The International Monetary Fund (IMF) has warned that US debt levels could soon surpass those of Italy and Greece, Financial Times reported. The alarming prediction comes as Donald Trump’s administration announced massive tax cuts and increased defence spending under “One Big Beautiful Bill.”

The US has always kept its total debt below Italy and Greece. But new IMF data shows that by the end of the decade, Washington’s overall debt load will cross both countries, first time in this century.

IMF warns: US debt to go beyond Italy and Greece

According to IMF forecasts, the US is on track to see its debt-to-GDP ratio climb from 125% today to 143% by 2030, a level higher than Italy’s 137% and Greece’s expected 130%. While Italy and Greece have spent years trying to control public spending since the 2008 financial crisis and the COVID-19 pandemic, the US appears to be heading in the opposite direction. 

The IMF report highlights how the US has failed to control spending compared to European countries that have long struggled with debt crises.

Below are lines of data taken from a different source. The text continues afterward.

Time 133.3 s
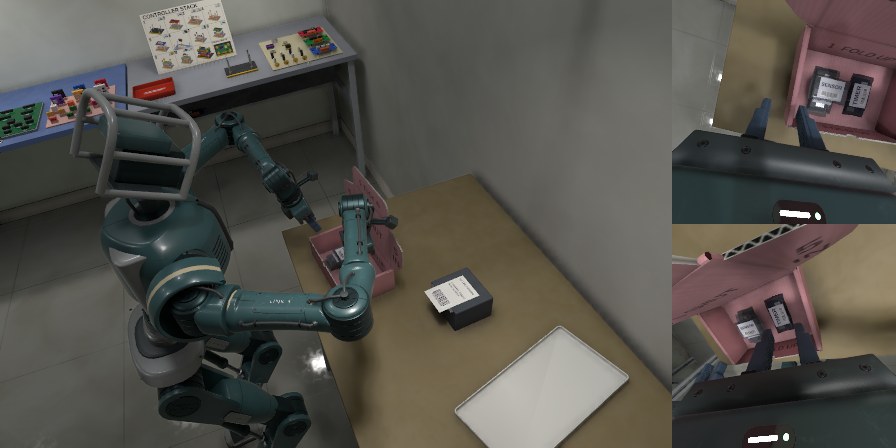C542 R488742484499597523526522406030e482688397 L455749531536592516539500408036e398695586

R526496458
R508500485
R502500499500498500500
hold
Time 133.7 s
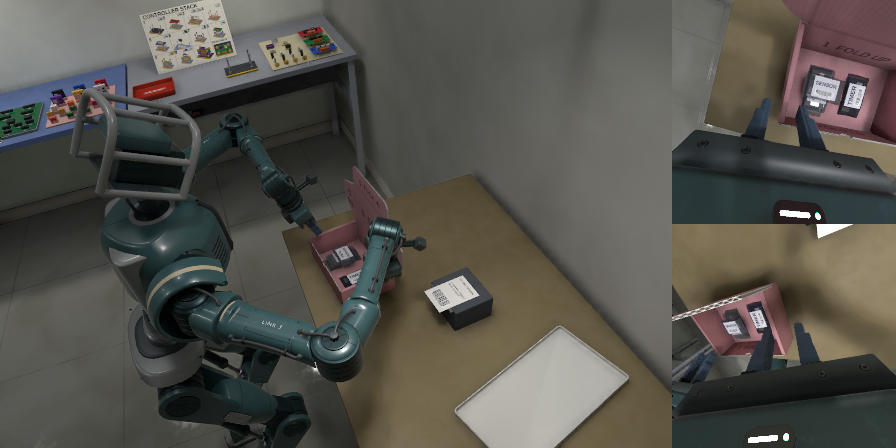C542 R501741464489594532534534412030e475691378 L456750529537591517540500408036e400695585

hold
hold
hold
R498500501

Italy plans to bring its budget deficit down to 2.9% this year, meeting the EU’s 3% cap, better than expected. Greece, too, has managed to reduce its debt levels from its 2020 peak of 210% of GDP.  Meanwhile, the US is set to run annual deficits above 7% for the next five years, according to the Financial Times.

Trump’s administration’s “big, beautiful bill,” which delivered major tax cuts, has forced Washington to rely heavily on borrowing to keep the federal budget afloat. The White House has also pledged to build a “golden dome” defence shield. The project could cost nearly $1 trillion. The US Treasury recently reported that the national debt has climbed to $38 trillion, the highest in history. Officials said the debt is now growing faster than at any point outside of the pandemic years.

Over the past six years, the federal deficit has remained above $1 trillion annually, reaching $1.8 trillion in 2025. Estimates for the current fiscal year suggest it could hit $2.2 trillion.

IMF flags widening US deficits compared to European countries

Mahmood Pradhan, head of global macro at Amundi Investment Institute, told the Financial Times that this is “a symbolic moment” for the global economy. “The projections show US debt continuing to rise. That’s the impact of running perpetual deficits,” he said. “But Italy has a weaker growth outlook than the US, so this should not be read as meaning Italy is out of the woods,” he added.

Economists say that while the US enjoys the privilege of borrowing in the world’s reserve currency, its worsening debt could soon change how other countries see America. “Many American politicians tend to look down on Europe’s slow growth,” said James Knightley of ING. “But when you see numbers like these, the conversation changes.”

Trump’s economic plan, “One Big Beautiful Bill”, has spiked government spending while slashing taxes for corporations and wealthier Americans, resulting in more borrowing to keep federal programs funded.